Before I start…I’m pissed off. My laptop isn’t working. There’s a woman across the way from me talking so loudly about her personal life she might as well let the Daily Mail know to get her story out quicker to the rest of the world because she wants everyone to know her life. Kudos to the kid sat across from her from being the best listener. ANYWAY. Let’s just say I’m not motivated to write this so I’ll try my best and forgive me if it’s a pile of wank but if I’ve spoken to the heart of one person, it’s a success. Here we go…
I was out running the other day. (FYI, Training for the second half marathon is going OK. It could be going better and I could also give up smoking to help the process but…this is me we’re talking about.) Anywho, I’m out running and I need to cross the road. Let me tell you – as I have told you countless times and if you had a pound for every time I said this, you’d be monetised for your reading of this blog threefold – running in a city isn’t always straight forward.
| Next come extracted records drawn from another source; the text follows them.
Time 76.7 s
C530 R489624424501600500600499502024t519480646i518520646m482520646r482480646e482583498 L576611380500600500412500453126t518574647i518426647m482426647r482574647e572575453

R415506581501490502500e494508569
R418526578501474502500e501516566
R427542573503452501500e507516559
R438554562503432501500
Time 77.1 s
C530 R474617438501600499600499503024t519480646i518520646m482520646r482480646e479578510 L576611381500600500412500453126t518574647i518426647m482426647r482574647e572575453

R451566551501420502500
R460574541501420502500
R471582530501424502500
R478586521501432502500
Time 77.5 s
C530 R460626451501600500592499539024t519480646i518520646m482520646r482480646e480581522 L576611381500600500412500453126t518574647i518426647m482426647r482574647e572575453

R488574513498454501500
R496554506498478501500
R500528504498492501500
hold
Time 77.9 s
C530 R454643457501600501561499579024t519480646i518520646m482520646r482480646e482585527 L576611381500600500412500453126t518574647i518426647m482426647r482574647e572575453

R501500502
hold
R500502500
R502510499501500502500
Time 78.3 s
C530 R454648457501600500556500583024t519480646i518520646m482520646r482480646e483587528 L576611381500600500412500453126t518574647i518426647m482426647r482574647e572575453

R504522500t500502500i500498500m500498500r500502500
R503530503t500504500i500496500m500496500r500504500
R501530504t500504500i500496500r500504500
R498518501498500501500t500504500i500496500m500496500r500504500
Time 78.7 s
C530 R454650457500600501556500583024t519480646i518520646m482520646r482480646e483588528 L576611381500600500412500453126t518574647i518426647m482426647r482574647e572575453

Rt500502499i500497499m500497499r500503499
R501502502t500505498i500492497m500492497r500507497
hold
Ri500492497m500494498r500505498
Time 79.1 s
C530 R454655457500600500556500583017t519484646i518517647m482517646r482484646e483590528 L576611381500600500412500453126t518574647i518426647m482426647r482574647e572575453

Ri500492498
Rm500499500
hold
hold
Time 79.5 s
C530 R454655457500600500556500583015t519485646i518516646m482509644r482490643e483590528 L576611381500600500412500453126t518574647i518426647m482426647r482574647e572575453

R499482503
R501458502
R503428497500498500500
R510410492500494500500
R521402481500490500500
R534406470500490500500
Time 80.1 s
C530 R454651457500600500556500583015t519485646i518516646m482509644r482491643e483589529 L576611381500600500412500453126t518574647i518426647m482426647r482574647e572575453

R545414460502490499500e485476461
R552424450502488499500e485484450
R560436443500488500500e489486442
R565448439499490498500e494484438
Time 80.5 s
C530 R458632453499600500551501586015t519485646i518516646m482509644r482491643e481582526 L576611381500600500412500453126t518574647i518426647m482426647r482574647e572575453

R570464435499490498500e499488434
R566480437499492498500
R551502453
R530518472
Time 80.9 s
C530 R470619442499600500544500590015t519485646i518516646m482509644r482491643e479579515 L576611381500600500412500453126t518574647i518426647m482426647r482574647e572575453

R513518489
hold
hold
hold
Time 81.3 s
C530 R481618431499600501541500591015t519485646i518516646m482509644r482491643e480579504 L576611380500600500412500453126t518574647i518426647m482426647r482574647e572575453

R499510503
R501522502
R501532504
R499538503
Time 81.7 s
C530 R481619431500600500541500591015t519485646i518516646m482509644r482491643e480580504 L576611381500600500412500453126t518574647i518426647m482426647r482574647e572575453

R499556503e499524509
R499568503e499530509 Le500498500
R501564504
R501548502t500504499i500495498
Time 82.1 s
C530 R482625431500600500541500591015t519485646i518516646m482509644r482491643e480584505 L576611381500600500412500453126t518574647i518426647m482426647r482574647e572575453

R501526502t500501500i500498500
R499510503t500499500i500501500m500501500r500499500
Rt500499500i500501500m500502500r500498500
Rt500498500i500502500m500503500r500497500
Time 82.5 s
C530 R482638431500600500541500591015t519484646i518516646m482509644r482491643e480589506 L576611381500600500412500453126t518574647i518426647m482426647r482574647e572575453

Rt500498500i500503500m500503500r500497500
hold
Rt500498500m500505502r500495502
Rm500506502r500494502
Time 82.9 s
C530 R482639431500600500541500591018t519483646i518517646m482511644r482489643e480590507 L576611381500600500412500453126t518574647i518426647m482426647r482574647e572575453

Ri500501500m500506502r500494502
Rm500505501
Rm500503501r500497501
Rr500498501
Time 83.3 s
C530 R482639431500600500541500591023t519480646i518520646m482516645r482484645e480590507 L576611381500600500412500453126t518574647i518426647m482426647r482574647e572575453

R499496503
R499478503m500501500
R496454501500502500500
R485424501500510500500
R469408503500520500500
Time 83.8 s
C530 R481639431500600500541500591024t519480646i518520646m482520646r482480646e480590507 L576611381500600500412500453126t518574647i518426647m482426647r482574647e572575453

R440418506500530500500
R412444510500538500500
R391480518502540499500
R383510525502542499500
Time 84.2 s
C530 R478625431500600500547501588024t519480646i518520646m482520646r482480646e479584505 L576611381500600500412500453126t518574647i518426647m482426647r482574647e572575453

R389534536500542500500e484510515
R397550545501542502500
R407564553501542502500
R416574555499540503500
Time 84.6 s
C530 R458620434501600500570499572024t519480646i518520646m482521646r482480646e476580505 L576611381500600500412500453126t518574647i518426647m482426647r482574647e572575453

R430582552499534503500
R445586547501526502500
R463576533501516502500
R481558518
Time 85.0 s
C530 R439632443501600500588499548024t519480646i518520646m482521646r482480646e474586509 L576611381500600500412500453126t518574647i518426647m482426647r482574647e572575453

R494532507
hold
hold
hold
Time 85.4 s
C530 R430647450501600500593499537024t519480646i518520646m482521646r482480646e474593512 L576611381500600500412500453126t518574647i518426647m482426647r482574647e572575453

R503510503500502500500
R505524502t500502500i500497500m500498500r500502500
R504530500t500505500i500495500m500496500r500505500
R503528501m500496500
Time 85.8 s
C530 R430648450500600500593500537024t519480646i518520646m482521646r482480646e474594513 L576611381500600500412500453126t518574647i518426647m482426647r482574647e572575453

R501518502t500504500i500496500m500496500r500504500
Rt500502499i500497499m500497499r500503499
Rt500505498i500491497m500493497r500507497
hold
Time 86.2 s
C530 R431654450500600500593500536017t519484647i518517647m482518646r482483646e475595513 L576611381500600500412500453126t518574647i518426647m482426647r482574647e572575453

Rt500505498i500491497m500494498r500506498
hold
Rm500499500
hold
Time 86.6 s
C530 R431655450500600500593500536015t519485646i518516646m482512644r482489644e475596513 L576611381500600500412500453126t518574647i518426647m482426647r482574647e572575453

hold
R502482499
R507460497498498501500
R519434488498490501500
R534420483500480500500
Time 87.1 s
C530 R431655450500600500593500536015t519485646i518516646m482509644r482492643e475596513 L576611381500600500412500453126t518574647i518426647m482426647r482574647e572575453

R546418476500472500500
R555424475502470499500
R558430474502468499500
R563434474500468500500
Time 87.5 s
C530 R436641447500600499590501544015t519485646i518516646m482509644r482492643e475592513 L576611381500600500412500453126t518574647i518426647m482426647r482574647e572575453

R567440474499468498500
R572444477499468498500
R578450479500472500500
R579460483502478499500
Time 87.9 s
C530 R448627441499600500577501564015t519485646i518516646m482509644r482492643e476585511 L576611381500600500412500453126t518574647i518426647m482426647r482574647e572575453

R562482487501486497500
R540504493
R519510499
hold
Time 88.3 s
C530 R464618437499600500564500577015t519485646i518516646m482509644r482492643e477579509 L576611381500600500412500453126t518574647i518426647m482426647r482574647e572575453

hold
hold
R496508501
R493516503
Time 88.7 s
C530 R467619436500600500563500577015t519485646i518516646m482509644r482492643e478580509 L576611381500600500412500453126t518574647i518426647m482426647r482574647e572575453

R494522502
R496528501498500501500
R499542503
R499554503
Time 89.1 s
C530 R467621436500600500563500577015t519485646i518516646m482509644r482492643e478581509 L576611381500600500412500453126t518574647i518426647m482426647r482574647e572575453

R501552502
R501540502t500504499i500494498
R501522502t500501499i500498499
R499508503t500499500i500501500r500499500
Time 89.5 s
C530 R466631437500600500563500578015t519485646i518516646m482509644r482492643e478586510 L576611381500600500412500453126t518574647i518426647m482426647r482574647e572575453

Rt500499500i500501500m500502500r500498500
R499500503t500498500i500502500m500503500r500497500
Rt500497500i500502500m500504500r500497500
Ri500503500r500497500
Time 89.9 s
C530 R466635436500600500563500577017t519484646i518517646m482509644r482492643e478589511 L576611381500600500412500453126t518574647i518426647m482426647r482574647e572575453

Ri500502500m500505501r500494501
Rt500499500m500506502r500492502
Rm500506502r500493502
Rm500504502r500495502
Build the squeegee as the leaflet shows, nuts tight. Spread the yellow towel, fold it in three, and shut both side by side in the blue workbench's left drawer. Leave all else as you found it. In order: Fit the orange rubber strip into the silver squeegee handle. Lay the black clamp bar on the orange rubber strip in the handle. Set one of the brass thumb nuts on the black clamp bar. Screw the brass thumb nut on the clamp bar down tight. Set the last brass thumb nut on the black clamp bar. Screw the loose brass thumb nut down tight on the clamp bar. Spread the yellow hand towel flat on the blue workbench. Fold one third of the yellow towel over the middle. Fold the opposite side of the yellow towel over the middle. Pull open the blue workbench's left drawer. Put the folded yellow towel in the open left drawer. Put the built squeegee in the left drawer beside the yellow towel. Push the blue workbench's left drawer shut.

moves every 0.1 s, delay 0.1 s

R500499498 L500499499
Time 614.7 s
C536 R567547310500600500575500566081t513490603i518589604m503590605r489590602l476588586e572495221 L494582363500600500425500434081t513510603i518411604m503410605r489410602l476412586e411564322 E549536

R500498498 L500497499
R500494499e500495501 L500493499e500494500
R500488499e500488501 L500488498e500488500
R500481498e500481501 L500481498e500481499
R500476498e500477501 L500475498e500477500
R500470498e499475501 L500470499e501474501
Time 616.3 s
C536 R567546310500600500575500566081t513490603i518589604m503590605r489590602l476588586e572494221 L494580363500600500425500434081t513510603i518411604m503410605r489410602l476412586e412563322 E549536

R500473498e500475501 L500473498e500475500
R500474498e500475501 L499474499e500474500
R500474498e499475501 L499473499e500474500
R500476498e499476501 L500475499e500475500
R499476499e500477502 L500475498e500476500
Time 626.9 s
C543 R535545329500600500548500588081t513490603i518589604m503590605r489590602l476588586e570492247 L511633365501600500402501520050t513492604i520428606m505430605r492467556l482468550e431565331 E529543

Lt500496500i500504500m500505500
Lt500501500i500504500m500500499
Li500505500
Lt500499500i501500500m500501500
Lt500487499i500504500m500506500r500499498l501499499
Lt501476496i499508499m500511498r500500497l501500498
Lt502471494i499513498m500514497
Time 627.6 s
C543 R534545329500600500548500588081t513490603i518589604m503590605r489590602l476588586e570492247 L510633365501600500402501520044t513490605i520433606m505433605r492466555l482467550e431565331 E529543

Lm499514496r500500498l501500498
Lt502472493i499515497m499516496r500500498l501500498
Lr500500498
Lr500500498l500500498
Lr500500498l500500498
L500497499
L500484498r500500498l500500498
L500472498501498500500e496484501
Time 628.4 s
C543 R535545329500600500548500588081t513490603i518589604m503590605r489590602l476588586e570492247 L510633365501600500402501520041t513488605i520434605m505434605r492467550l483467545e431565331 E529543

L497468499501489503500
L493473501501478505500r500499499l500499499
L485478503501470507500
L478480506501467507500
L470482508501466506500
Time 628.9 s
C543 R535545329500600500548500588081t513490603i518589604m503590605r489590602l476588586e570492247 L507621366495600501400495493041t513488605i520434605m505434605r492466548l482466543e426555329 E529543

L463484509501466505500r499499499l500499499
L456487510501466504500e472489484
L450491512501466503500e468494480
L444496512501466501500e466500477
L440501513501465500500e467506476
There’s busy roads to navigate and try to get across without ending up in A&E. Not even Zebra crossings can help you as some drivers see them as optional stoppage. I was on one of these busy roads and the traffic is relentless. When one side of the road was clear, the other side would be busy, and vice versa. I was spending most of my time looking backwards, getting wound up, and slowing down my pace.
Then it became an internal rant about “fucking running” and “fucking traffic” and “bastard cars.” Look – I was hormonal and didn’t have time for this shit. The fact that I’d found the energy to get out of the house was a miracle without having to compete with cars on top. Until this point, I was actually enjoying myself.
But, that’s the thing, I’d become so consumed by crossing this damn road that I’d lost all enjoyment in running for a moment and I didn’t even need to cross the road yet. There was a zebra crossing up ahead but I wanted a head start to get on the right side of the road so I could basically get home quicker. Eventually, there crossing would come – and much sooner if I hadn’t slowed down by craning my neck around and mentally swearing at every nonchalant driver that went along – but I could’ve happily ambled along without getting mad about it.
Then I realised that’s just like me. I spend so much time trying to get ahead to where I need to be that I stop enjoying where I am. I’m all about the next step and getting there as quickly as possible…
Can you relate?
We become obsessed with preparing for eventualities. We are consumed by prematurely getting to where we need to be. Hey, don’t get me wrong, it’s great to be prepared but we need to stop being consumed by what yet hasn’t come to pass. Don’t forget where you are right now. Inject a little more mindfulness into the moment and soak it up. Enjoy the side of the road you’re on and trust that, if you’re going in the right direction, the path will open up before you that will take you to your next place in life.
Listen – when the time is right, the right path will open up before you. Your responsibility will be to simply walk it.
Recognise when that time is coming. Take the chance when it presents itself and you’ll find you get by with ease and won’t have to break your stride.
This is your life, your journey, and your choices. What’s right for you will come to you. Just keep on running in the right direction.
Anyway. The lady has stopped talking. My coffee is drunk. My cake is eaten. And I’m signing out.